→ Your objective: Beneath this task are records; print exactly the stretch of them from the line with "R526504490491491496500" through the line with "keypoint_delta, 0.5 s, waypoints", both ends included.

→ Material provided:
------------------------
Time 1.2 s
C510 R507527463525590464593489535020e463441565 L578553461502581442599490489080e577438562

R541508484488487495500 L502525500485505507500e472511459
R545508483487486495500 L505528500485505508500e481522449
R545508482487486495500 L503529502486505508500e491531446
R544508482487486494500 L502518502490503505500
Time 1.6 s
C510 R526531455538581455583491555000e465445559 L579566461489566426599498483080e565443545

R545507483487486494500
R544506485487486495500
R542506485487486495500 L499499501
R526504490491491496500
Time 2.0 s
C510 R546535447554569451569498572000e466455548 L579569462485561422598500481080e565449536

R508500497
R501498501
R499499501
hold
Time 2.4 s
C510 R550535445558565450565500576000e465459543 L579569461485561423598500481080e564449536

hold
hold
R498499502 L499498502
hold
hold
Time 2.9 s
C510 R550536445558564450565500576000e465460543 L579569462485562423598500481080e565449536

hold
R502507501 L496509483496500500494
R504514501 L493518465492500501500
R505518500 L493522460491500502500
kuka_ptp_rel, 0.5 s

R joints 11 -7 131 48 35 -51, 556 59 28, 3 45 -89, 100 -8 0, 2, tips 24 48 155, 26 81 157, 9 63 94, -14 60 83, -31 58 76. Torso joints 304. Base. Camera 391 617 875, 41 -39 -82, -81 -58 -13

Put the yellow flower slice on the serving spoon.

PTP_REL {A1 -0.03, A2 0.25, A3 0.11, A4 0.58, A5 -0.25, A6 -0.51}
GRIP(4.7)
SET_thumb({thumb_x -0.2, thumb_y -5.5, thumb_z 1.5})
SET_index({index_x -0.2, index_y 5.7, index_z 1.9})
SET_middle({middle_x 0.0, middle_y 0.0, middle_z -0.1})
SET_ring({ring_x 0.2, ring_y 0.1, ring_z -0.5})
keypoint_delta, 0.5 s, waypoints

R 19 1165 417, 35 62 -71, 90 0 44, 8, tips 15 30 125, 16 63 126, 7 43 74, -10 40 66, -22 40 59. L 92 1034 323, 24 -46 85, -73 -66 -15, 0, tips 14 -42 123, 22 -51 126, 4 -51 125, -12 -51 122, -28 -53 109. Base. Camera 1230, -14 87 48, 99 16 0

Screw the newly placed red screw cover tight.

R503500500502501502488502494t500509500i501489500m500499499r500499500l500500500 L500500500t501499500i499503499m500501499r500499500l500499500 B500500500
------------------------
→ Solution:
R526504490491491496500
Time 2.0 s
C510 R546535447554569451569498572000e466455548 L579569462485561422598500481080e565449536

R508500497
R501498501
R499499501
hold
Time 2.4 s
C510 R550535445558565450565500576000e465459543 L579569461485561423598500481080e564449536

hold
hold
R498499502 L499498502
hold
hold
Time 2.9 s
C510 R550536445558564450565500576000e465460543 L579569462485562423598500481080e565449536

hold
R502507501 L496509483496500500494
R504514501 L493518465492500501500
R505518500 L493522460491500502500
kuka_ptp_rel, 0.5 s

R joints 11 -7 131 48 35 -51, 556 59 28, 3 45 -89, 100 -8 0, 2, tips 24 48 155, 26 81 157, 9 63 94, -14 60 83, -31 58 76. Torso joints 304. Base. Camera 391 617 875, 41 -39 -82, -81 -58 -13

Put the yellow flower slice on the serving spoon.

PTP_REL {A1 -0.03, A2 0.25, A3 0.11, A4 0.58, A5 -0.25, A6 -0.51}
GRIP(4.7)
SET_thumb({thumb_x -0.2, thumb_y -5.5, thumb_z 1.5})
SET_index({index_x -0.2, index_y 5.7, index_z 1.9})
SET_middle({middle_x 0.0, middle_y 0.0, middle_z -0.1})
SET_ring({ring_x 0.2, ring_y 0.1, ring_z -0.5})
keypoint_delta, 0.5 s, waypoints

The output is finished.